Reflecting that uncertainty, Edward Gillespie, senior underwriter for renewable energy at AXIS Capital, said the company calibrates capacity deployment to known and unknown exposure.
“In areas we know to be highly exposed to hail or where the level of exposure is unknown, we must be prudent about the amount of capacity we deploy,” Gillespie told pv magazine. “Our aim is to deliver solutions for clients while maintaining underwriting discipline. We put a high focus on reviewing a project from the outset including how it’s been designed, constructed, and operated as well as a client’s approach to managing risk. It is important to see that clients are placing equal importance on each of these areas to properly mitigate these risks. Projects that demonstrate excellence may unlock more capacity while clients with projects in highly exposed areas may offset higher pricing and capacity limitations if their overall portfolio is well diversified, containing low and high risk-exposed projects.”
Mitigation gap
AXIS Capital sees this dynamic in South Africa, where new solar projects are increasingly located in the country’s more hail-prone eastern and northeastern regions – where energy demand and grid capacity are highest.
Tim Topham, underwriter for renewable energy at AXIS Capital, said the trend is compounding underwriting risk.
“Combined with the growing size of these projects, it creates an increased underwriting risk, and we need to take this into account when considering the terms we can provide, including limits and line sizes,” said Topham.
On mitigation, Draper said the three pillars AXIS Capital considers critical are accurate real-time forecasting, appropriate technology including trackers capable of stowing to more than 60 degrees, and a well-informed operations strategy.

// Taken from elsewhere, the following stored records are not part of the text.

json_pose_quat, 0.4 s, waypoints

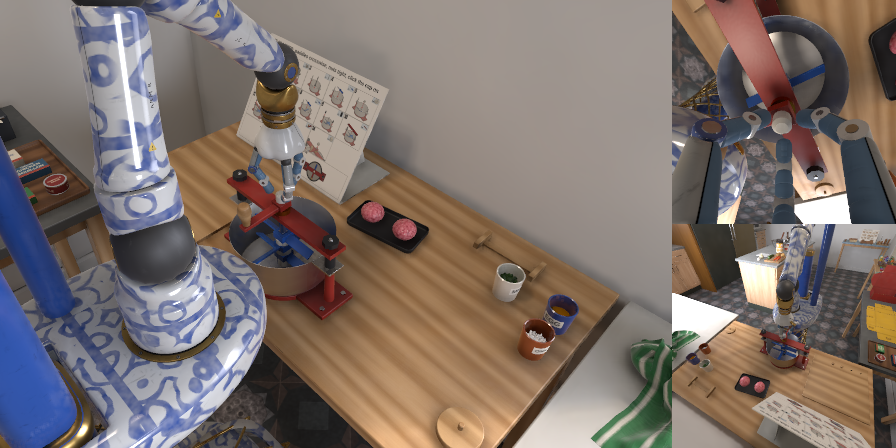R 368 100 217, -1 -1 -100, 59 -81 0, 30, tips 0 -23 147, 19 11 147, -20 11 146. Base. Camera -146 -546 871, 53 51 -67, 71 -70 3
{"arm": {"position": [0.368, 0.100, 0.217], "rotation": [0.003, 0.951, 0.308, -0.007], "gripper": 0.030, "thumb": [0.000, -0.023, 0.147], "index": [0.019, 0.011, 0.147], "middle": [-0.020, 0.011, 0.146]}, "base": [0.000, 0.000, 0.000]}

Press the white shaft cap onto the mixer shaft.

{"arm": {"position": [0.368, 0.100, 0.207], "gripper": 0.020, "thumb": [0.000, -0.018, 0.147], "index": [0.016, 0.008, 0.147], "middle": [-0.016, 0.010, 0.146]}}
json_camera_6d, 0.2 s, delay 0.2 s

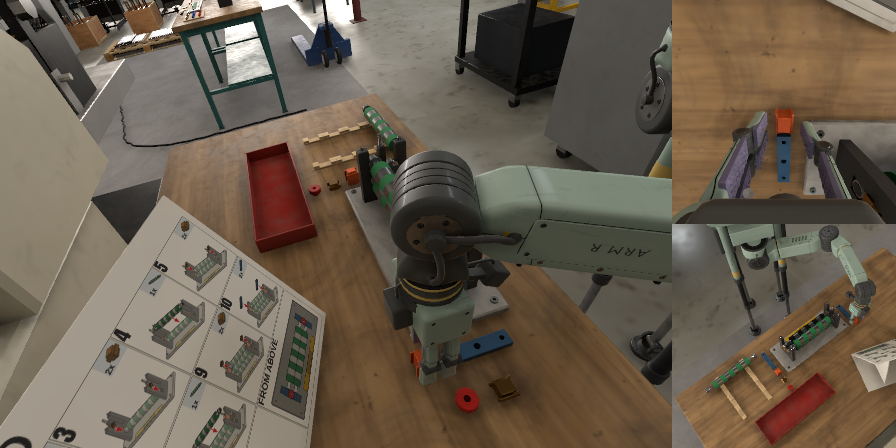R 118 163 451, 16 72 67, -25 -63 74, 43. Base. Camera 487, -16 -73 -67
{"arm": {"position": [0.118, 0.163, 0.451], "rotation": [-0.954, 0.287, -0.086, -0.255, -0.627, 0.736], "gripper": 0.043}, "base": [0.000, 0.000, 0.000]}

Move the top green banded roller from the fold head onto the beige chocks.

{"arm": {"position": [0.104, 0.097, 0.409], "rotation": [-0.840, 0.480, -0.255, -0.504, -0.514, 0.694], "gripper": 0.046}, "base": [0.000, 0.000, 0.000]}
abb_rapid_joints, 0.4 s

North American developers have broadly adopted these measures, she said, but uptake is lagging in markets with shorter operating track records, where hail probability models are warning of exposure.
AXIS Capital claims analysis found that the average cost of a PV hail claim is roughly halved when panels successfully stow, compared with claims where no stow occurred or the stow failed. Modeling by Nextracker and RETC found that for 2.0 mm front glass at 20 miles per hour front wind, breakage probability could be reduced 83% by moving from a 30-degree to a 75-degree stow angle.
Hail losses at utility-scale solar facilities have drawn increasing attention in the US market. A Texas solar project cut its insurance costs by 72% through targeted hail mitigation measures, while a separate analysis showed that hail risk exposure is increasingly affecting project finance terms. In April 2025, VDE Americas and kWh Analytics launched a new tool to help developers quantify site-specific solar hail exposure before financial close.